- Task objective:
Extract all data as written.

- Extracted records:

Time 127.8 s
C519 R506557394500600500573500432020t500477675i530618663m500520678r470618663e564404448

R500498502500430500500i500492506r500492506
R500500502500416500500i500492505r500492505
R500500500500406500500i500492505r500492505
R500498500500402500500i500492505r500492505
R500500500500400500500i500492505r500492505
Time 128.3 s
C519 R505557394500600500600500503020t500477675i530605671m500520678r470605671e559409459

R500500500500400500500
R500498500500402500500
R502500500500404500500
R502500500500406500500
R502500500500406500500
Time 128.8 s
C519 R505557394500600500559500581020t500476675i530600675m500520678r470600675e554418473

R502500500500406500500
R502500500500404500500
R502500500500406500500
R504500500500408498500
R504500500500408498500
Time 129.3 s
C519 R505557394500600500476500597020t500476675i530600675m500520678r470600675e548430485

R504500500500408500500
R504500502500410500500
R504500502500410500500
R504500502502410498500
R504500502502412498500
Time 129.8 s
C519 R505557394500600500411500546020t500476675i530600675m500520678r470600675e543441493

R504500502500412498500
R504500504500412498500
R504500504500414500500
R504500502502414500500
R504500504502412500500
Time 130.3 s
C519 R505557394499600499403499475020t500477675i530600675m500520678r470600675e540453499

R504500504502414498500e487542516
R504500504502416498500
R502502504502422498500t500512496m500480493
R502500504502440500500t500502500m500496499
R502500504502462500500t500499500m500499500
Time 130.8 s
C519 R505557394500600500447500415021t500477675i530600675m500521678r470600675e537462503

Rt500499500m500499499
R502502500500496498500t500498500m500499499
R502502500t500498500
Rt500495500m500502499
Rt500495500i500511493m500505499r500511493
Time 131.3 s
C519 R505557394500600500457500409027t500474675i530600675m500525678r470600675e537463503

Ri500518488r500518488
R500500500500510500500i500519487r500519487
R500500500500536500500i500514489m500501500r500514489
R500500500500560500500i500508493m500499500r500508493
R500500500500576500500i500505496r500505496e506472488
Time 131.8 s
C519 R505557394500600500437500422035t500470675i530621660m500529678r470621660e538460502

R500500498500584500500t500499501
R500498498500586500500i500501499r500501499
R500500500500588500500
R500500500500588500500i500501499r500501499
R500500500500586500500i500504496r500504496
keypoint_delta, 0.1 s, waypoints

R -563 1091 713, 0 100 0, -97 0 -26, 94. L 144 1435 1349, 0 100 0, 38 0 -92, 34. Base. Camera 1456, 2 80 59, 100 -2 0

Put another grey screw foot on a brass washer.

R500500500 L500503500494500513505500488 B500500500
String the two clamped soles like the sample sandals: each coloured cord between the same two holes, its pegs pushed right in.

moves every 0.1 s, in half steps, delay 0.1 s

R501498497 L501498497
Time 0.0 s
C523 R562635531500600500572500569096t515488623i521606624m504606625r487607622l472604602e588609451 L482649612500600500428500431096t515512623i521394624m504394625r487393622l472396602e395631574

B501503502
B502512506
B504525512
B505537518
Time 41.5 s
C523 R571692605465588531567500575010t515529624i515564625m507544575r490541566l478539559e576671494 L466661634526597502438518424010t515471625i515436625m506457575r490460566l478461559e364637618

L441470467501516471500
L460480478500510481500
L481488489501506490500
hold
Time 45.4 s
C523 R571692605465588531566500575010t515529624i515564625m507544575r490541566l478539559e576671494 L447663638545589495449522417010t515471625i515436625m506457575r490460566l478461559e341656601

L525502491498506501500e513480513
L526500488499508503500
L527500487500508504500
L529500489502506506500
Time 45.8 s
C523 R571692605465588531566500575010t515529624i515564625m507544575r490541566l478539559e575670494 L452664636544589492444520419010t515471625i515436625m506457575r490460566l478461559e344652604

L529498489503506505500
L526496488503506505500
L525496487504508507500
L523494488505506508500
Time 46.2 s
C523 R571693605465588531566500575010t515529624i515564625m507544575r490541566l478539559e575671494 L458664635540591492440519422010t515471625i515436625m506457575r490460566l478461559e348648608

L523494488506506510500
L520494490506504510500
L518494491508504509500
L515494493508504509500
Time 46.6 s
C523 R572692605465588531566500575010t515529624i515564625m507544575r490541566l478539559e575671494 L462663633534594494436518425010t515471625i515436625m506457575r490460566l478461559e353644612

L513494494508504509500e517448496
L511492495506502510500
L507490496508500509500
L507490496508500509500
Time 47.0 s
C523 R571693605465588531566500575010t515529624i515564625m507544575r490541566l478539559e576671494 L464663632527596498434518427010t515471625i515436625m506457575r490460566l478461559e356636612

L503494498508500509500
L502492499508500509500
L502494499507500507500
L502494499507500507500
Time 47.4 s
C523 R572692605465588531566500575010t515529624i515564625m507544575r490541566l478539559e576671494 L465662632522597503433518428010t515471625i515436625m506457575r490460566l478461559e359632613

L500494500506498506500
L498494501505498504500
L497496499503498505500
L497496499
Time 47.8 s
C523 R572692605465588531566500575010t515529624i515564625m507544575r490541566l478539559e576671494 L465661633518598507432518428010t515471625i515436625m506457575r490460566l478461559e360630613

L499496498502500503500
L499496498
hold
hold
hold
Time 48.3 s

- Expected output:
Time 127.8 s
C519 R506557394500600500573500432020t500477675i530618663m500520678r470618663e564404448

R500498502500430500500i500492506r500492506
R500500502500416500500i500492505r500492505
R500500500500406500500i500492505r500492505
R500498500500402500500i500492505r500492505
R500500500500400500500i500492505r500492505
Time 128.3 s
C519 R505557394500600500600500503020t500477675i530605671m500520678r470605671e559409459

R500500500500400500500
R500498500500402500500
R502500500500404500500
R502500500500406500500
R502500500500406500500
Time 128.8 s
C519 R505557394500600500559500581020t500476675i530600675m500520678r470600675e554418473

R502500500500406500500
R502500500500404500500
R502500500500406500500
R504500500500408498500
R504500500500408498500
Time 129.3 s
C519 R505557394500600500476500597020t500476675i530600675m500520678r470600675e548430485

R504500500500408500500
R504500502500410500500
R504500502500410500500
R504500502502410498500
R504500502502412498500
Time 129.8 s
C519 R505557394500600500411500546020t500476675i530600675m500520678r470600675e543441493

R504500502500412498500
R504500504500412498500
R504500504500414500500
R504500502502414500500
R504500504502412500500
Time 130.3 s
C519 R505557394499600499403499475020t500477675i530600675m500520678r470600675e540453499

R504500504502414498500e487542516
R504500504502416498500
R502502504502422498500t500512496m500480493
R502500504502440500500t500502500m500496499
R502500504502462500500t500499500m500499500
Time 130.8 s
C519 R505557394500600500447500415021t500477675i530600675m500521678r470600675e537462503

Rt500499500m500499499
R502502500500496498500t500498500m500499499
R502502500t500498500
Rt500495500m500502499
Rt500495500i500511493m500505499r500511493
Time 131.3 s
C519 R505557394500600500457500409027t500474675i530600675m500525678r470600675e537463503

Ri500518488r500518488
R500500500500510500500i500519487r500519487
R500500500500536500500i500514489m500501500r500514489
R500500500500560500500i500508493m500499500r500508493
R500500500500576500500i500505496r500505496e506472488
Time 131.8 s
C519 R505557394500600500437500422035t500470675i530621660m500529678r470621660e538460502

R500500498500584500500t500499501
R500498498500586500500i500501499r500501499
R500500500500588500500
R500500500500588500500i500501499r500501499
R500500500500586500500i500504496r500504496
keypoint_delta, 0.1 s, waypoints

R -563 1091 713, 0 100 0, -97 0 -26, 94. L 144 1435 1349, 0 100 0, 38 0 -92, 34. Base. Camera 1456, 2 80 59, 100 -2 0

Put another grey screw foot on a brass washer.

R500500500 L500503500494500513505500488 B500500500
String the two clamped soles like the sample sandals: each coloured cord between the same two holes, its pegs pushed right in.

moves every 0.1 s, in half steps, delay 0.1 s

R501498497 L501498497
Time 0.0 s
C523 R562635531500600500572500569096t515488623i521606624m504606625r487607622l472604602e588609451 L482649612500600500428500431096t515512623i521394624m504394625r487393622l472396602e395631574

B501503502
B502512506
B504525512
B505537518
Time 41.5 s
C523 R571692605465588531567500575010t515529624i515564625m507544575r490541566l478539559e576671494 L466661634526597502438518424010t515471625i515436625m506457575r490460566l478461559e364637618

L441470467501516471500
L460480478500510481500
L481488489501506490500
hold
Time 45.4 s
C523 R571692605465588531566500575010t515529624i515564625m507544575r490541566l478539559e576671494 L447663638545589495449522417010t515471625i515436625m506457575r490460566l478461559e341656601

L525502491498506501500e513480513
L526500488499508503500
L527500487500508504500
L529500489502506506500
Time 45.8 s
C523 R571692605465588531566500575010t515529624i515564625m507544575r490541566l478539559e575670494 L452664636544589492444520419010t515471625i515436625m506457575r490460566l478461559e344652604

L529498489503506505500
L526496488503506505500
L525496487504508507500
L523494488505506508500
Time 46.2 s
C523 R571693605465588531566500575010t515529624i515564625m507544575r490541566l478539559e575671494 L458664635540591492440519422010t515471625i515436625m506457575r490460566l478461559e348648608

L523494488506506510500
L520494490506504510500
L518494491508504509500
L515494493508504509500
Time 46.6 s
C523 R572692605465588531566500575010t515529624i515564625m507544575r490541566l478539559e575671494 L462663633534594494436518425010t515471625i515436625m506457575r490460566l478461559e353644612

L513494494508504509500e517448496
L511492495506502510500
L507490496508500509500
L507490496508500509500
Time 47.0 s
C523 R571693605465588531566500575010t515529624i515564625m507544575r490541566l478539559e576671494 L464663632527596498434518427010t515471625i515436625m506457575r490460566l478461559e356636612

L503494498508500509500
L502492499508500509500
L502494499507500507500
L502494499507500507500
Time 47.4 s
C523 R572692605465588531566500575010t515529624i515564625m507544575r490541566l478539559e576671494 L465662632522597503433518428010t515471625i515436625m506457575r490460566l478461559e359632613

L500494500506498506500
L498494501505498504500
L497496499503498505500
L497496499
Time 47.8 s
C523 R572692605465588531566500575010t515529624i515564625m507544575r490541566l478539559e576671494 L465661633518598507432518428010t515471625i515436625m506457575r490460566l478461559e360630613

L499496498502500503500
L499496498
hold
hold
hold
Time 48.3 s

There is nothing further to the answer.